Hay algo turbador detrás de aquel momento de la revolución “episódica”. El cambio en el lenguaje, la apelación a medios no violentos, la mediatización de la protesta, la alianza táctica con el poder, entre otros elementos propios de la resistencia en tiempos del neoliberalismo, no fueron suficientes para mantener la unidad de propósitos entre el poder, representado por los intereses del bipartidismo, y los movimientos de base popular de la sociedad civil que emergieron del deceso de Sanes Rodríguez. La broma patética tiene otro rostro: este mártir posee una entrada mínima en Wikipedia, uno de los templos del “saber” en la postmodernidad, mientras que otro de los mártires, Ángel Rodríguez Cristóbal, carece de ella.

A pesar de todos los tropiezos, el acuerdo Clinton-Rosselló González fue puesto en planta y el 4 de mayo de 2000 los alguaciles federales desalojaron a los desobedientes civiles sin incidentes que lamentar cuidándose, por otra parte, de no procesar jurídicamente a nadie. El PIP fue la organización política más persistente y más visible en el propósito de mantener la “desobediencia civil” como un recurso válido al cual se podía y debía recurrir en aquel contexto, actitud que condujo al arresto de buena parte de su liderato. La ola de detenciones fue documentada con intensidad por la prensa. Entre 1999 y 2003 más de 1000 personas fueron detenidas y procesadas sin que la situación desembocara en la violencia.

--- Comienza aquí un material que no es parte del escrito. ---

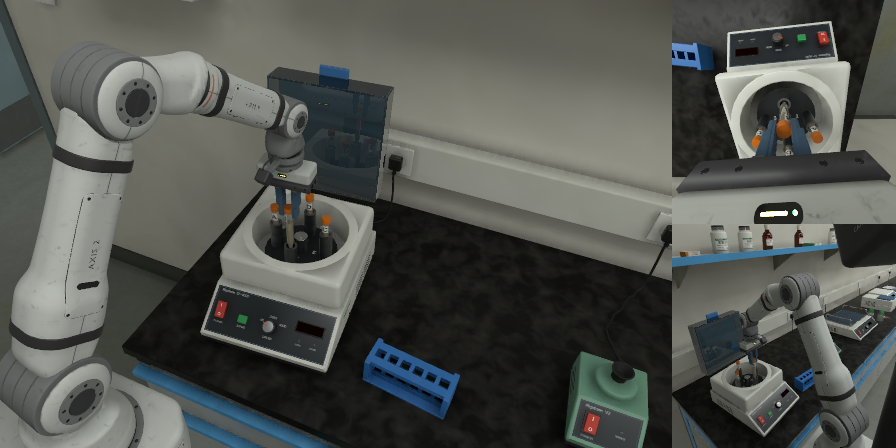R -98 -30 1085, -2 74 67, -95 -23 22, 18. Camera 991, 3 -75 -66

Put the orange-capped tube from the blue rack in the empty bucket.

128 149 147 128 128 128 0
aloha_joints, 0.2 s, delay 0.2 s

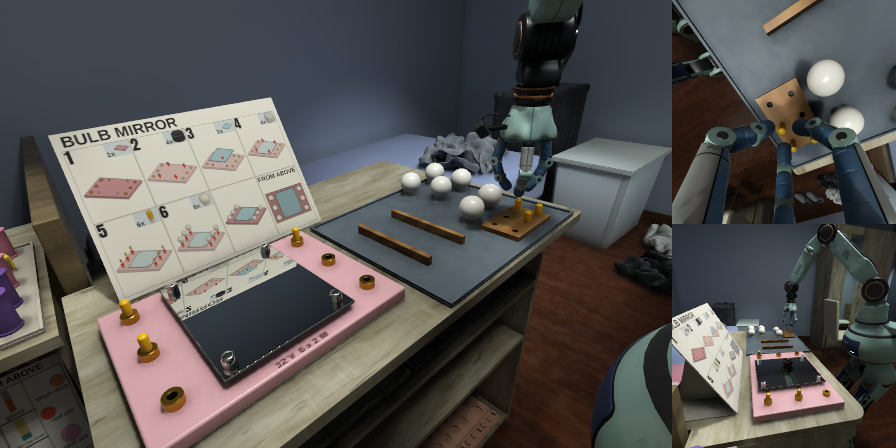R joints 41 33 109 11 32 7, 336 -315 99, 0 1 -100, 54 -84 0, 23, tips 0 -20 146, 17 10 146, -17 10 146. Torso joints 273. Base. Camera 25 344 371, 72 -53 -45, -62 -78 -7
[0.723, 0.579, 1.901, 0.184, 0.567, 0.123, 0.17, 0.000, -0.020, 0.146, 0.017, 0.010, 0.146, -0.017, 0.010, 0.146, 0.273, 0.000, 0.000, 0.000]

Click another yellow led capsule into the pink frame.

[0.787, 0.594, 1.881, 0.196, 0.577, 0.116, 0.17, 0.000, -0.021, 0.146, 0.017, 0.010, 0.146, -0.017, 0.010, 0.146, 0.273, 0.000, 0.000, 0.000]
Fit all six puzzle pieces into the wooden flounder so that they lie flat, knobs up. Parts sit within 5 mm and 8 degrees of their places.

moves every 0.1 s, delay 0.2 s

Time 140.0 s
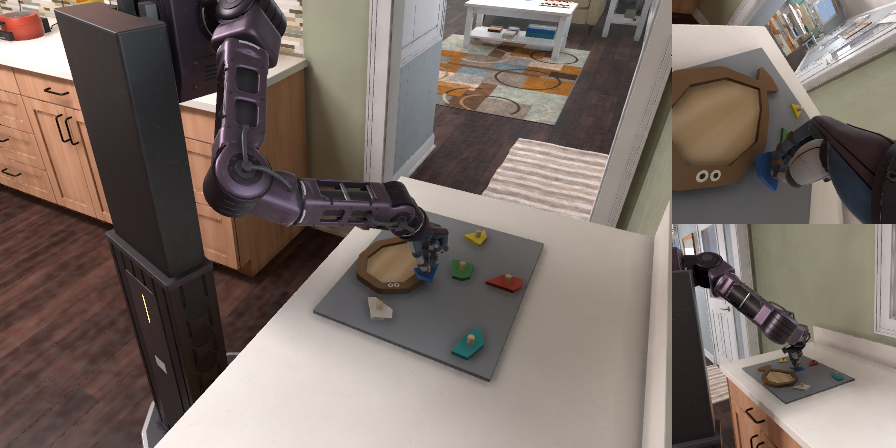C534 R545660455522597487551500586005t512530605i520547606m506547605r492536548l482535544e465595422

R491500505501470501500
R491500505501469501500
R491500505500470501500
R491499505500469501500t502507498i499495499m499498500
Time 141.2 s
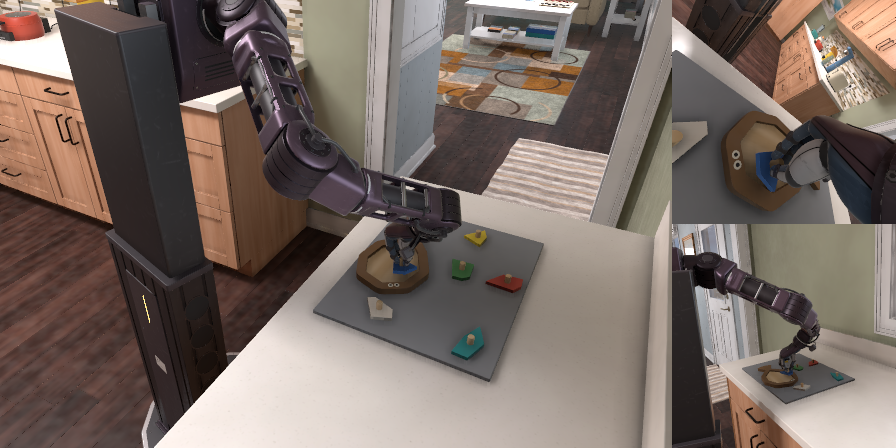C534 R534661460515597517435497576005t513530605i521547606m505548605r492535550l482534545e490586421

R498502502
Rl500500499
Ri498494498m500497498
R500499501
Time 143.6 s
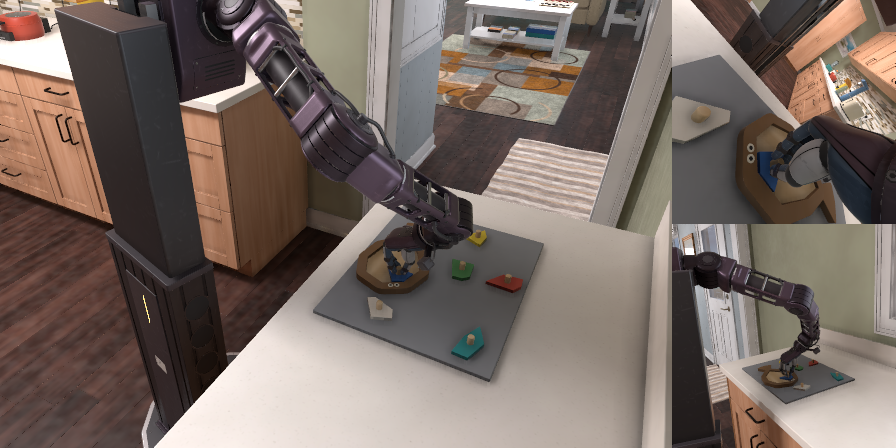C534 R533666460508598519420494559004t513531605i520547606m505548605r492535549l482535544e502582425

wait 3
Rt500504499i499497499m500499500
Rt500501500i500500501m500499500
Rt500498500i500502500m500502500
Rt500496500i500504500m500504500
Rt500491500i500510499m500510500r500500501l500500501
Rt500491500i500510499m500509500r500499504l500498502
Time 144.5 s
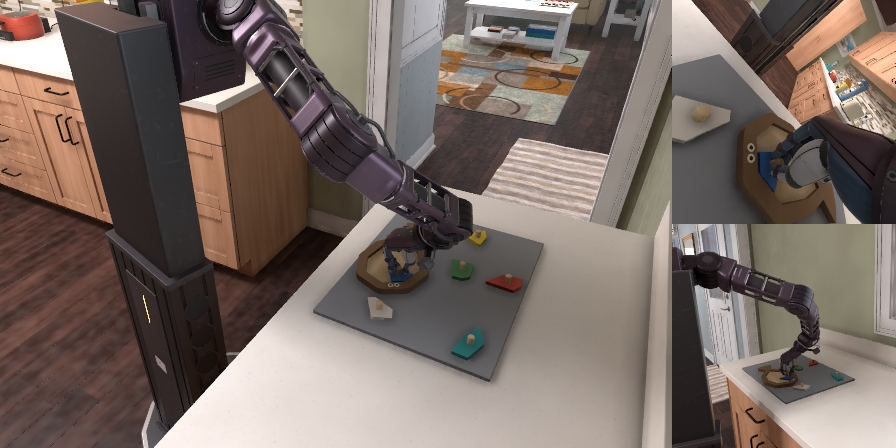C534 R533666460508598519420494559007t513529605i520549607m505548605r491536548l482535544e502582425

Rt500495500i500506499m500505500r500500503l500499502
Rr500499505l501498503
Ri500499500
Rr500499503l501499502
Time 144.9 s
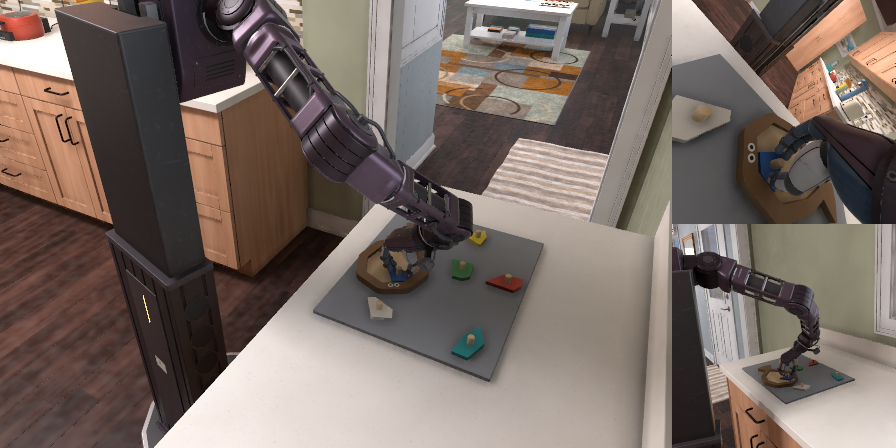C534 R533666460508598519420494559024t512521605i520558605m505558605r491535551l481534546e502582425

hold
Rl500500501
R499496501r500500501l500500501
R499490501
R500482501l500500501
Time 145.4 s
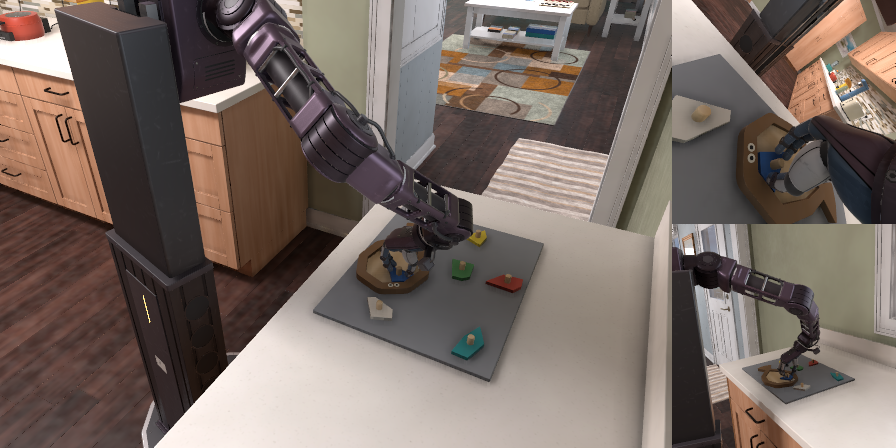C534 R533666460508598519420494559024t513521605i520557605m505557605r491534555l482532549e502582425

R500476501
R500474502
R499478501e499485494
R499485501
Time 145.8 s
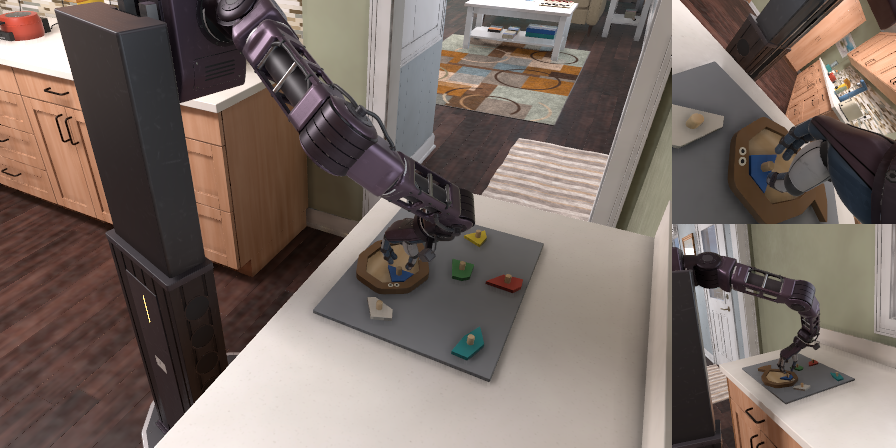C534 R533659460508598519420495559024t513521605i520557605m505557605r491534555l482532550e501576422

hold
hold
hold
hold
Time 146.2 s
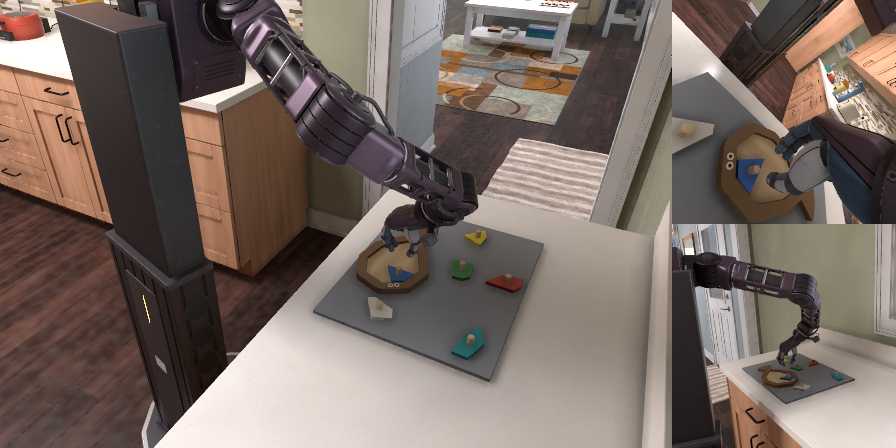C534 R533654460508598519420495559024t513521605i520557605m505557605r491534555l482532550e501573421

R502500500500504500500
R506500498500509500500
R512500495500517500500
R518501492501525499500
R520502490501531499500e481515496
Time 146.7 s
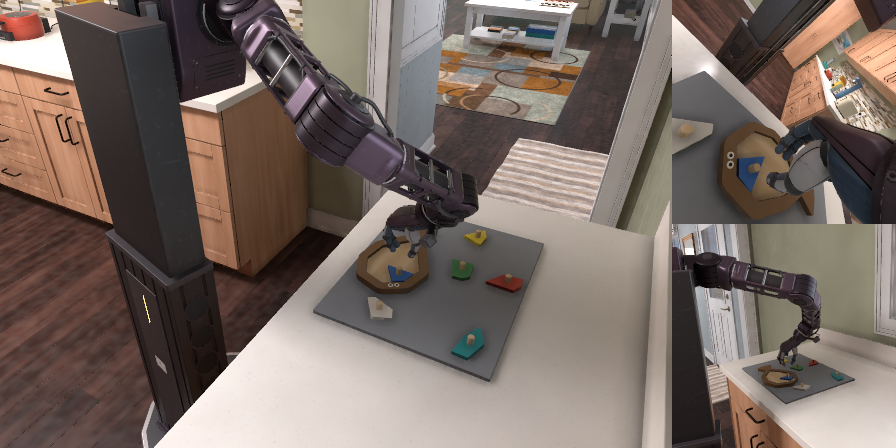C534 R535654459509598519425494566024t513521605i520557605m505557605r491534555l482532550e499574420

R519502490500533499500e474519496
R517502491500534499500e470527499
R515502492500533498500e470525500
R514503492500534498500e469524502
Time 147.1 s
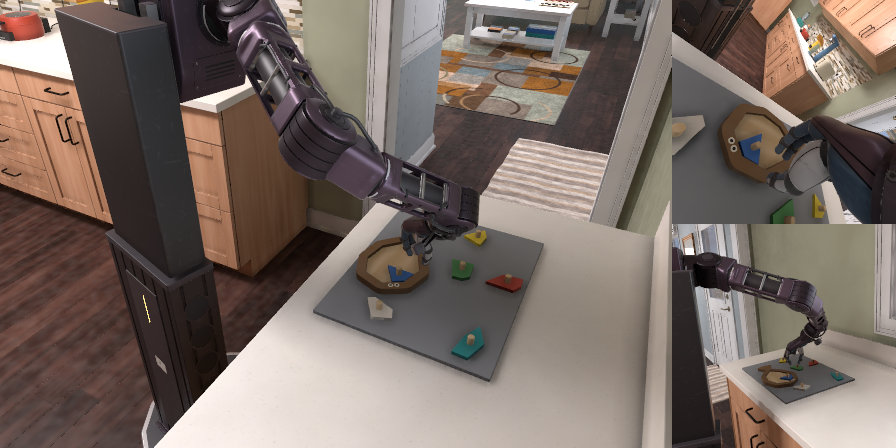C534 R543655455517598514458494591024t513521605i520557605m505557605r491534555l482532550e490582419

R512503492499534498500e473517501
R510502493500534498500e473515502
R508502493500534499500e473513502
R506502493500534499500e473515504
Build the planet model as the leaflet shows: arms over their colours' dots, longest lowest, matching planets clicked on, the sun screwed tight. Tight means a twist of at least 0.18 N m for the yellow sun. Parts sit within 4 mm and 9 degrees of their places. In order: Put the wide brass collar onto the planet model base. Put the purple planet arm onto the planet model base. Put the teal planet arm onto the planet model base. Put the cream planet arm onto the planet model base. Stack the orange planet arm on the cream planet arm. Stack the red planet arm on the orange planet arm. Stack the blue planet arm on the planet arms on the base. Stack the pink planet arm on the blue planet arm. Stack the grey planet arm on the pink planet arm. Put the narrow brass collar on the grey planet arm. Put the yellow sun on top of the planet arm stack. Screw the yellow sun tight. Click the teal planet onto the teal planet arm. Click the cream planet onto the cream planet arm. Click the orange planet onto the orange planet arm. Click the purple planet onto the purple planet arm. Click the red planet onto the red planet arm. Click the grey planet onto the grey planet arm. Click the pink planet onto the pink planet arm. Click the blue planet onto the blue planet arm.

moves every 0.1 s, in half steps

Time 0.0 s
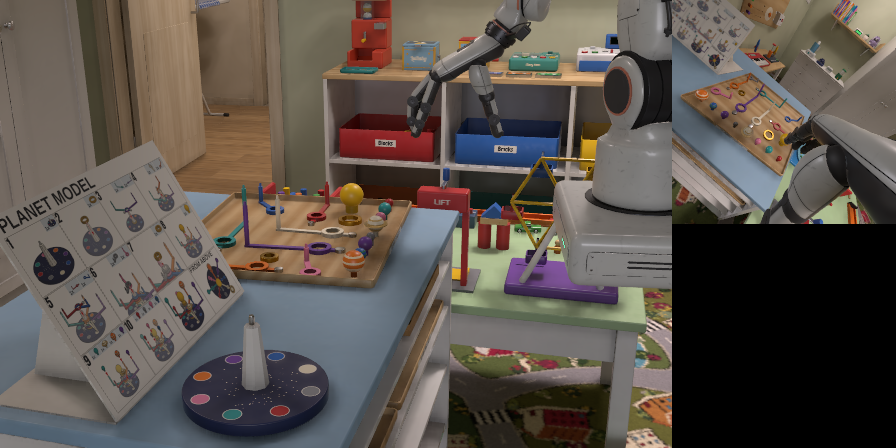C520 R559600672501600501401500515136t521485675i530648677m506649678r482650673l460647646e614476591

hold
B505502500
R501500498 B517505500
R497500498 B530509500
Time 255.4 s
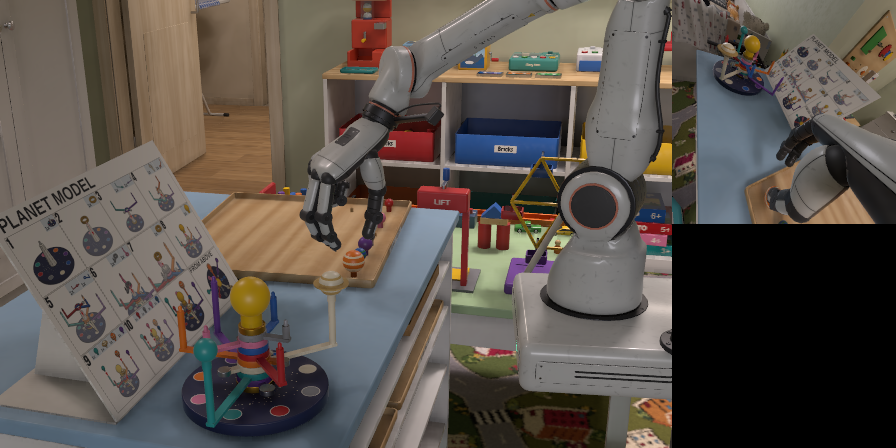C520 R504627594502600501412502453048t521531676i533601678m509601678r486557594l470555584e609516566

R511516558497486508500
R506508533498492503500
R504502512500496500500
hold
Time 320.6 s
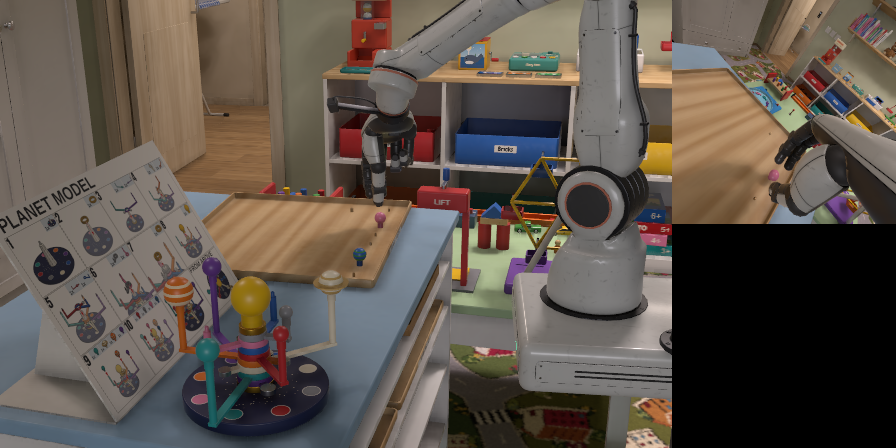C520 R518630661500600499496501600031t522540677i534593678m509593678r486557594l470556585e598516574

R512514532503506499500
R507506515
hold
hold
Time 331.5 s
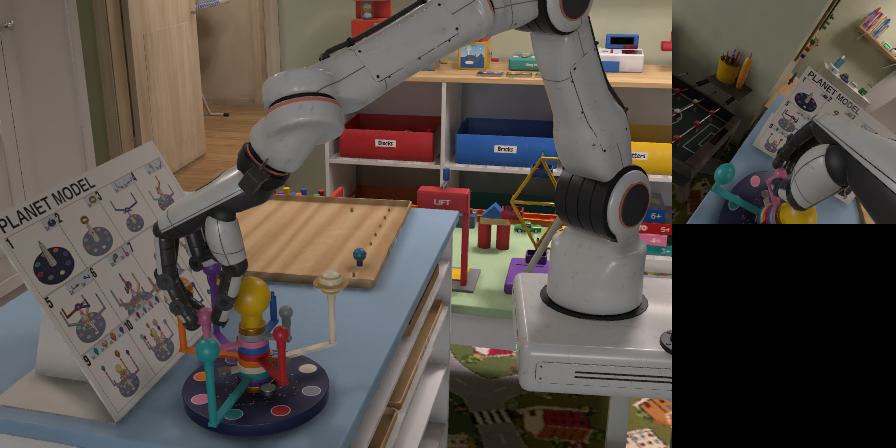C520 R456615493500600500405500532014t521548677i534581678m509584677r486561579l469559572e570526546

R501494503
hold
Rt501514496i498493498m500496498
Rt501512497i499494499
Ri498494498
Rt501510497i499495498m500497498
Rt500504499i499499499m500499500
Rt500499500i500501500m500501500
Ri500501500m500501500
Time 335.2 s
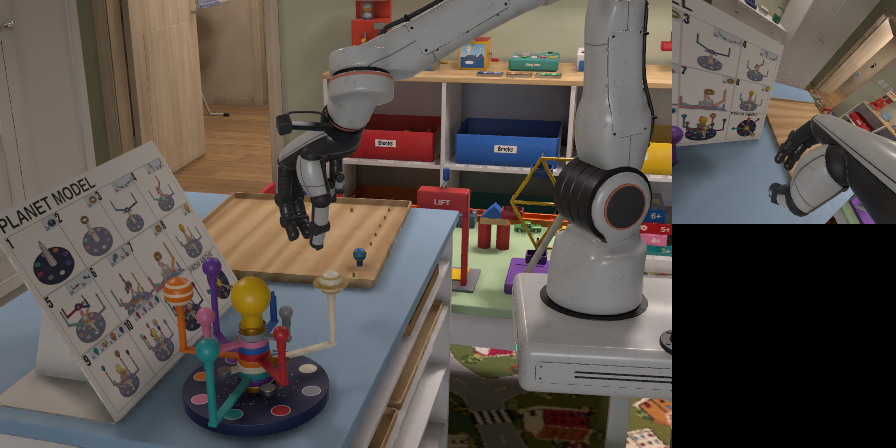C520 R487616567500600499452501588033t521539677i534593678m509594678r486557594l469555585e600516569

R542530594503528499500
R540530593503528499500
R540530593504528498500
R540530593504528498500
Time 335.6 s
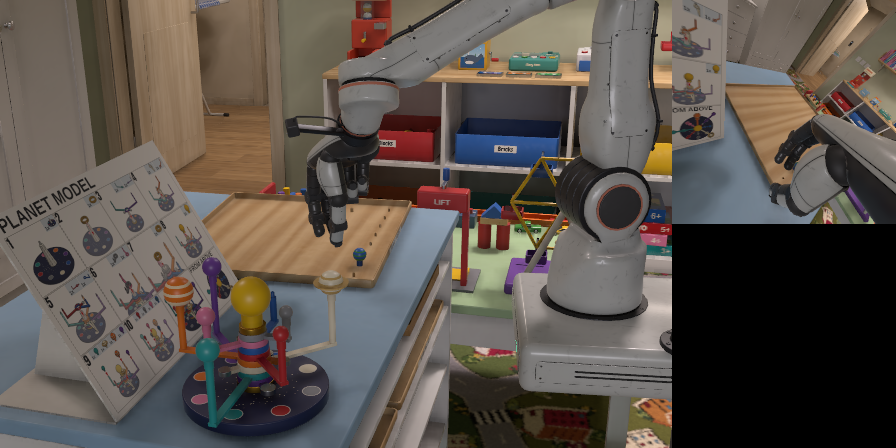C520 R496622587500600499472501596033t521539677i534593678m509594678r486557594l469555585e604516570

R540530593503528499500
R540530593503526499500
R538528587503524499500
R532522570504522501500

El desenvolvimiento del conflicto de Vieques parece haber sido uno de los componentes decisivos para la derrota de Rosselló González en la elecciones de 2000 aunque con toda probabilidad no fue el decisivo. Tras las elecciones, la solución definitiva del asunto quedó en manos del PPD y la gobernadora Sila M. Calderón Serra (1942- ) una empresaria puertorriqueña de ideas moderadas incluso en el seno de una organización que cada vez se hacía más moderada como el PPD. La elección de una mujer para la posición, un hecho único en la historia del país, desvió la atención de una parte de la opinión pública hacia la celebración, exagerada a veces y poco crítica en otras, de lo que aquel fenómeno significaría o dejaría de significar para el futuro del conjunto de las mujeres puertorriqueñas que, por otra parte, no eran parte de las elites puertorriqueñas como era su caso. Calderón Serra gobernó desde el 2001 al 2004. El hecho de que haya habido que aguardar al verano del 2019 para que otra mujer ocupara la posición hasta el 2021, en esta ocasión sin haber sido electa, la abogada Wanda Vázquez Garced (1960- ) ratifica lo anodino de un evento considerado en su momento como una apoteosis para la historia de las mujeres del país.